Жили в бараке громадных, казалось, размеров – от числа семей. Одни гуляют, другие отдыхают – пикник на обочине счастливой советской жизни.

Мать постоянно на работе, Юрок – под окнами, но равенство бережет от убогости: все барачные одинаково жили. Оттепель, заморозь, хрущевские все чудачества где-то фоном шли, мимо сознания рабочего люда. Пацанва собиралась с утра во дворе, играла в «расшибалку», ножики, гоняла мяч.

Как-то в компании прошелестело, что футболистам – старшим ребятам, игравшим в юношеской команде, – дают шоколад. Для Юры, знавшего только карамельки по праздникам, это был показатель, и он пошел записываться.

В классе «Б» город представляла команда «Вымпел», а мальчишек тренировал энтузиаст. Юрок, ему тогда лет десять было, сразу выделился скоростью, дриблингом. Носился за всех, куда звали, так попал на глаза олимпийскому чемпиону Николаю Тищенко, который с ключицей, перешел к нему в детский «Спартак». Играли на Ширяевке, но Юра и на клубную базу дорогу проторил: электричкой до Мытищ и три остановки до Тарасовки или, когда денег нет, пёхом. Садился и глазел, как тренируются мастера – Папаев, Осянин, Хусаинов, Логофет, Маслаченко, вдыхал спартаковский воздух. Влюбился в играющую команду, а сам всю дорогу выступал за другие.
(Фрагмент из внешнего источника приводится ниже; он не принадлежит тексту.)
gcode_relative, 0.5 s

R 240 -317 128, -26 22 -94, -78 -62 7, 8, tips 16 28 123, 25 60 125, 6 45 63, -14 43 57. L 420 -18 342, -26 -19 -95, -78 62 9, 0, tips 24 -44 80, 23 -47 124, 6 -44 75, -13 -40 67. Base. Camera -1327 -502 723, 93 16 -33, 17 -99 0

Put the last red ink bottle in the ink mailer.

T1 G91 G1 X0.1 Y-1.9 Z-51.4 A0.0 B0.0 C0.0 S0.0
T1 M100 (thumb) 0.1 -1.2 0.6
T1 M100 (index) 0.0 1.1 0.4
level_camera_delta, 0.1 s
Это как с женщинами, говорит: одна для жизни, много для праздника, а есть еще – для мечты.

Из детского «Спартака» его в двенадцать-тринадцать лет высортировали, зато зачислили круче – в областные «Трудовые резервы» с талонами на питание. Тренировались в Лужниках, по весне выезжали в Туапсе на южные сборы. Для мамы это было событие: сын футболист, делом занят, чем во дворе беспризорничать, да и ей полегче. Валентина Ивановна замуж не выходила, всю любовь и здоровье на сына отдала.

В «Трудовых резервах» выбрали капитаном, неплохо выступали в союзном ведомственном турнире. Раз в Орджоникидзе за первое место мальчишкам выдали по двадцать рублей – взял пару бутылок шампанского во двор и на оставшуюся десятку – маме фруктов.
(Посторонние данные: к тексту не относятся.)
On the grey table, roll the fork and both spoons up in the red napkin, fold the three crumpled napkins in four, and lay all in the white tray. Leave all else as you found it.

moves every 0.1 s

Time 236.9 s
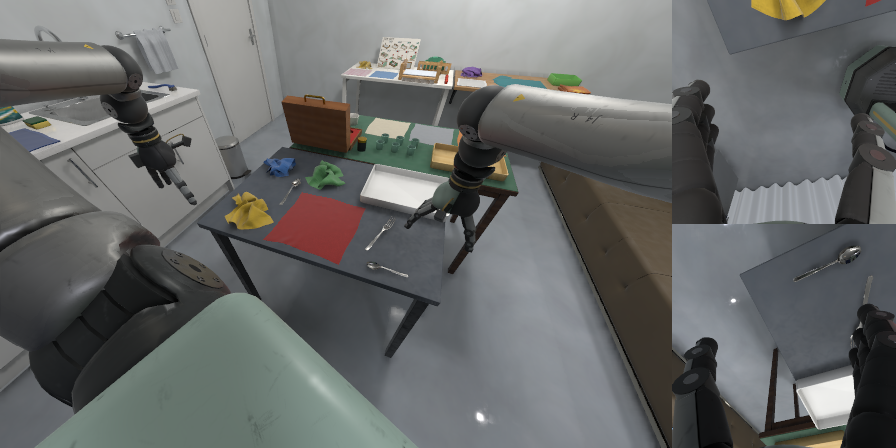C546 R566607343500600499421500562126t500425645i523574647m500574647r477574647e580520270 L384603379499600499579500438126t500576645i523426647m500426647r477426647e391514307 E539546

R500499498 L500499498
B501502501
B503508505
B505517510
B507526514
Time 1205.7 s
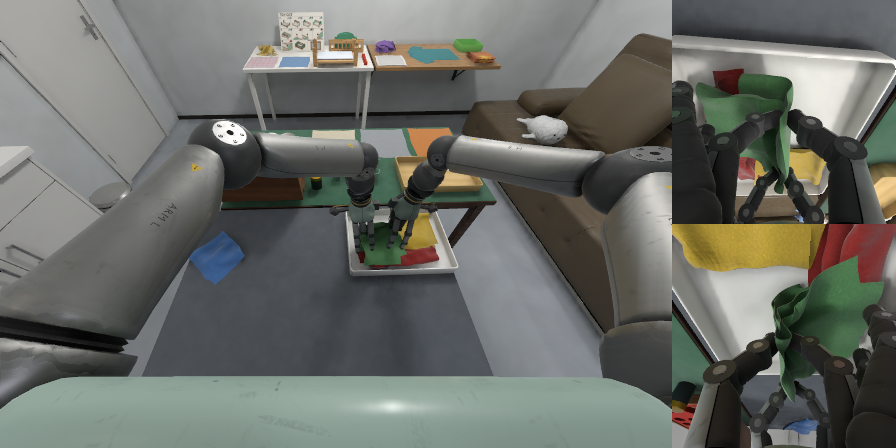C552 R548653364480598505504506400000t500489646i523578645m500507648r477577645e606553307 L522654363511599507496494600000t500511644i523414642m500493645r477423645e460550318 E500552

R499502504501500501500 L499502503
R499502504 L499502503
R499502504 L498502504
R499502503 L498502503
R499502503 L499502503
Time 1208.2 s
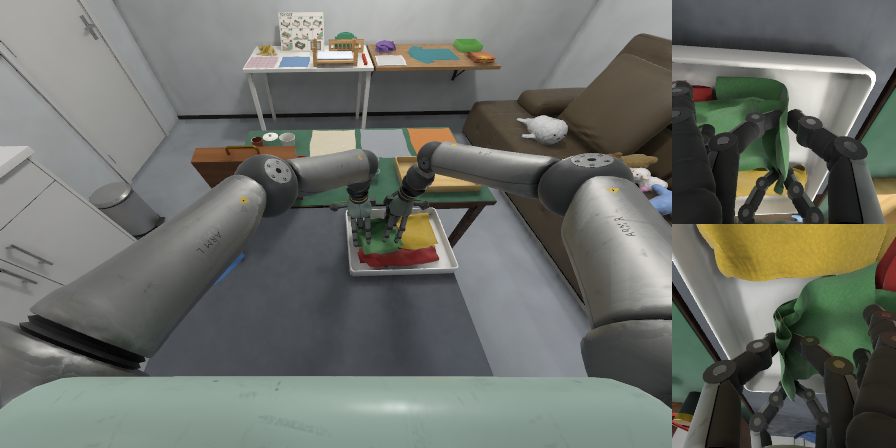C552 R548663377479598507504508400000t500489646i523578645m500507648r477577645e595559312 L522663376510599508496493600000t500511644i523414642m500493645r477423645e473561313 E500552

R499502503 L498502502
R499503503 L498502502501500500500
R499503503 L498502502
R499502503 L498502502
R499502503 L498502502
Похоже, тогда (самому кажется, что куда раньше) его и наставили взрослые, холодное лето пятьдесят третьего, парни, уличные авторитеты. Дали ряд заповедей – может, больше, но столько запомнил: уважать друзей, росшего по полям мака не жрать, не обижать женщин и не связываться – тогда чудно было слушать – с замужними.

Ближе к выпуску его взяли на заметку «Динамо» и ЦСКА. Некстати подхватил ангину, решил залечить народным средством: зажег в газплите конфорку, наклонился – греть. А горло вдруг стало разбухать, пошел абцесс. Сам один дома, начал задыхаться. И тут стук в дверь, чисто ангел с небес – отвечавший за селекцию в ЦСКА Владимир Федотов. Как нашел только, в городишке их в нужный момент оказался? Оставил для матери записку, Пудышева в «Волгу» – и в Москву в госпиталь Бурденко. Там мальчишку сразу на стол, над гландами орудовать. Чуть отошел от наркоза, Федотов с подвисшим своим вопросом: «Ну так куда пойдешь, к нам или в «Динамо»? Юра просипел: «Я динамовцам обещал», – спаситель не стал настаивать.
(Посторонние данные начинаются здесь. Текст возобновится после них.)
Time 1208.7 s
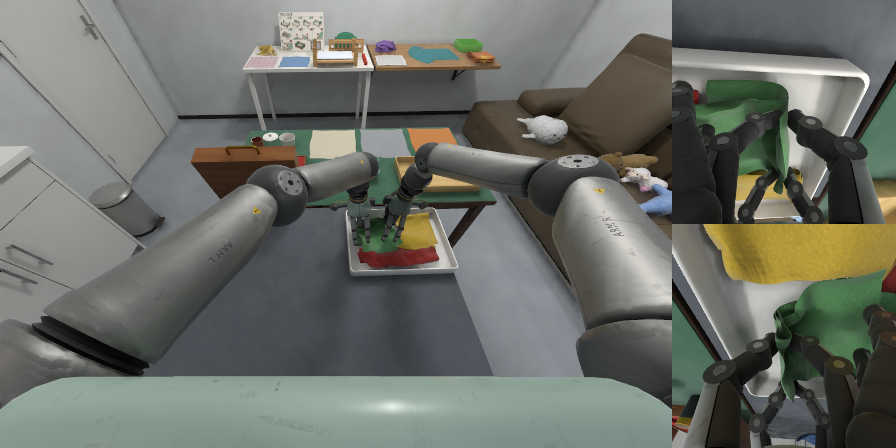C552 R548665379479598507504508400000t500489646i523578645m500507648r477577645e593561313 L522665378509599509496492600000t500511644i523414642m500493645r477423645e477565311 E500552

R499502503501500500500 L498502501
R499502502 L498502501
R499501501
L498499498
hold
В «Динамо» за дублеров отвечал Адамас Голодец, поторопился показать приобретение старшему. А у Бескова к новичкам один вопрос: за кого болеешь? Юра растерялся и назвал «Спартак», думал, по правде надо. «Ну и пошел отсюда!»

Адамас Соломонович простить не мог: кому нужна твоя правда!

Но утряслось, с Бесковым хорошо работали. Константин Иванович молодой был, ценил играющих, но после сезона-72 его сняли. В состав Пудышева ввел уже Качалин. Набежало с заменами в первый год 13 матчей, во второй – 20, а в семьдесят пятом, когда на мостик пришел Севидов, спалился Юрок на выполнении первой заповеди. Позвал друзей детства, прежнюю рвань, в «Метрополь» отметить первую полновесную зарплату, а там топтунов пруд пруди. Сан Саныч торопиться не стал, в состав поставил, а после поражения сказал: «Рановато тебе, Юра, по «Метрополям», посиди пока на банке».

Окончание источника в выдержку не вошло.